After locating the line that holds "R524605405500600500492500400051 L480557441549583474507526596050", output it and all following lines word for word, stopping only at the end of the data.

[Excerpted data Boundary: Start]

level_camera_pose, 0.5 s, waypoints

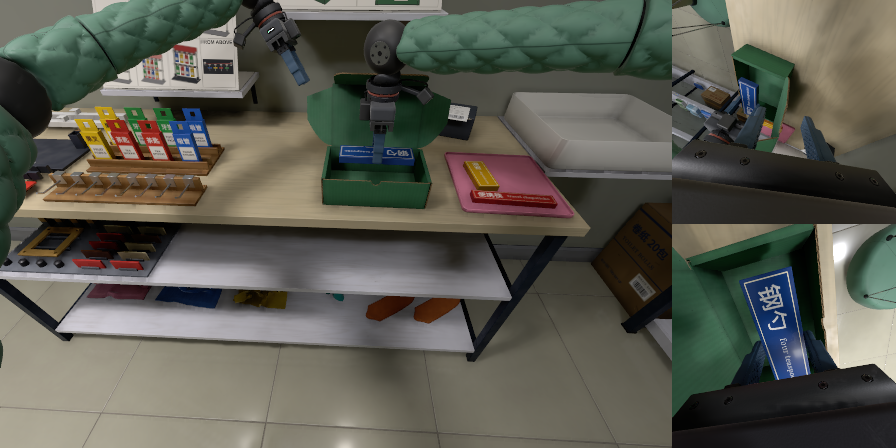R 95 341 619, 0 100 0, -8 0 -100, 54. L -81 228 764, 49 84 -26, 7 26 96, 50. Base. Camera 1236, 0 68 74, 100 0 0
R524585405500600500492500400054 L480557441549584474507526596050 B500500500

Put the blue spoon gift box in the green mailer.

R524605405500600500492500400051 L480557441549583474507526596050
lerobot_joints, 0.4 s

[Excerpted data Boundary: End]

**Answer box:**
R524605405500600500492500400051 L480557441549583474507526596050
lerobot_joints, 0.4 s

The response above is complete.